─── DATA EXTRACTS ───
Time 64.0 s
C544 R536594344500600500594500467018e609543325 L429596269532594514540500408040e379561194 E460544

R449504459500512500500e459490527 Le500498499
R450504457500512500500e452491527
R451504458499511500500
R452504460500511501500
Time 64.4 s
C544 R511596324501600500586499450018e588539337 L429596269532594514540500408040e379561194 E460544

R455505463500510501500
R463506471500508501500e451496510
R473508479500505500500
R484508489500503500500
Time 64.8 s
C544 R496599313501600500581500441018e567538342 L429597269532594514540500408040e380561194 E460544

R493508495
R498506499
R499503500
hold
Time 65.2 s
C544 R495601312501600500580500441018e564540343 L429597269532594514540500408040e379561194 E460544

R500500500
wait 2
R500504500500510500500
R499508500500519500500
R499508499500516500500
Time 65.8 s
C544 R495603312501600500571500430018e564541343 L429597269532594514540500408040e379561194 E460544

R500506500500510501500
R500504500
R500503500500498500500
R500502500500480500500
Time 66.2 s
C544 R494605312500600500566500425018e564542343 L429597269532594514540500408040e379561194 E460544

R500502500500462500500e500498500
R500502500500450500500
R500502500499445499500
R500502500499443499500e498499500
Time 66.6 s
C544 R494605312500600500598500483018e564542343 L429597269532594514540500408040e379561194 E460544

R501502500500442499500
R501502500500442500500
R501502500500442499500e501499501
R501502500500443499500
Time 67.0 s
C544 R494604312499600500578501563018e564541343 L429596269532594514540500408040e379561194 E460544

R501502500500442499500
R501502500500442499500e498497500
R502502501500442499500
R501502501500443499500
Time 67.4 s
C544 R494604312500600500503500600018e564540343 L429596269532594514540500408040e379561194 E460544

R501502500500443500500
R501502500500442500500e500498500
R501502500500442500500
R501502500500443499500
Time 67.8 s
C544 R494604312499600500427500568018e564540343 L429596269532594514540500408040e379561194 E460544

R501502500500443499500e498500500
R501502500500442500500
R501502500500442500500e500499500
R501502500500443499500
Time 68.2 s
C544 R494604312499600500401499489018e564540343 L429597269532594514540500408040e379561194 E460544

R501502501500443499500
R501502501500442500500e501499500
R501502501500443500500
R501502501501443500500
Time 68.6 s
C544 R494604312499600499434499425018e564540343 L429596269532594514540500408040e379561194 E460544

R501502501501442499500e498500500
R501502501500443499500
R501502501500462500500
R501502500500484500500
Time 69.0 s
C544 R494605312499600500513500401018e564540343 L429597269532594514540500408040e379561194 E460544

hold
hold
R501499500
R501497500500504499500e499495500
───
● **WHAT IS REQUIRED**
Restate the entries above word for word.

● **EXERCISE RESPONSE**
Time 64.0 s
C544 R536594344500600500594500467018e609543325 L429596269532594514540500408040e379561194 E460544

R449504459500512500500e459490527 Le500498499
R450504457500512500500e452491527
R451504458499511500500
R452504460500511501500
Time 64.4 s
C544 R511596324501600500586499450018e588539337 L429596269532594514540500408040e379561194 E460544

R455505463500510501500
R463506471500508501500e451496510
R473508479500505500500
R484508489500503500500
Time 64.8 s
C544 R496599313501600500581500441018e567538342 L429597269532594514540500408040e380561194 E460544

R493508495
R498506499
R499503500
hold
Time 65.2 s
C544 R495601312501600500580500441018e564540343 L429597269532594514540500408040e379561194 E460544

R500500500
wait 2
R500504500500510500500
R499508500500519500500
R499508499500516500500
Time 65.8 s
C544 R495603312501600500571500430018e564541343 L429597269532594514540500408040e379561194 E460544

R500506500500510501500
R500504500
R500503500500498500500
R500502500500480500500
Time 66.2 s
C544 R494605312500600500566500425018e564542343 L429597269532594514540500408040e379561194 E460544

R500502500500462500500e500498500
R500502500500450500500
R500502500499445499500
R500502500499443499500e498499500
Time 66.6 s
C544 R494605312500600500598500483018e564542343 L429597269532594514540500408040e379561194 E460544

R501502500500442499500
R501502500500442500500
R501502500500442499500e501499501
R501502500500443499500
Time 67.0 s
C544 R494604312499600500578501563018e564541343 L429596269532594514540500408040e379561194 E460544

R501502500500442499500
R501502500500442499500e498497500
R502502501500442499500
R501502501500443499500
Time 67.4 s
C544 R494604312500600500503500600018e564540343 L429596269532594514540500408040e379561194 E460544

R501502500500443500500
R501502500500442500500e500498500
R501502500500442500500
R501502500500443499500
Time 67.8 s
C544 R494604312499600500427500568018e564540343 L429596269532594514540500408040e379561194 E460544

R501502500500443499500e498500500
R501502500500442500500
R501502500500442500500e500499500
R501502500500443499500
Time 68.2 s
C544 R494604312499600500401499489018e564540343 L429597269532594514540500408040e379561194 E460544

R501502501500443499500
R501502501500442500500e501499500
R501502501500443500500
R501502501501443500500
Time 68.6 s
C544 R494604312499600499434499425018e564540343 L429596269532594514540500408040e379561194 E460544

R501502501501442499500e498500500
R501502501500443499500
R501502501500462500500
R501502500500484500500
Time 69.0 s
C544 R494605312499600500513500401018e564540343 L429597269532594514540500408040e379561194 E460544

hold
hold
R501499500
R501497500500504499500e499495500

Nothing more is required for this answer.